From General Manager: General Manager Chapman said the Hibbs pot farm had been voluntarily cleared out after several meetings with Mr. Hibbs and various staff members, and in particular, Lily Phoenix. Mr. Chapman's main concern had been the prospect of water being taken from a nearby fire hydrant. President Skezas asked if seals could be put on fire hydrants to prevent theft or indicate tampering. Mr. Chapman said staff was already looking into that. On another matter he said he was investigating buying a used chlorine monitor. He also reported that he went to an energy conference with Brian Weller which focused on the price of fossil fuels.
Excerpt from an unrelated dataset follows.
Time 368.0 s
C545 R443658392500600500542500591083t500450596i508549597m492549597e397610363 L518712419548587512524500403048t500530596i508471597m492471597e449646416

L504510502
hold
The long-range prospect for Brooktrails, particularly in the airport area, would be to look to solar power for the water pumps, and the need to get the water plant as self-sufficient as possible. The tennis courts would serve as an ideal spot as they are 300' away and in full sun for most of the year, and could provide space for a panel system. Director Ziady said there was some financing available for projects like this, and agreed with the concept, particularly in case of emergencies so the water plant could be kept running. Director Orth said that the REVIT-ED Committee of WELL, if they are interested, might be a good place for complete information and perhaps even for design. Lobbying and negotiations with DUT are also important.

Bob Terry, President of Brooktrails CERT, commented about emergency preparedness in general, as a tie-in to the potential avian flu.

Director Horrick moved to adjourn, and President Skezas declared the meeting of May 23, 2006 closed at 8:55 p.m.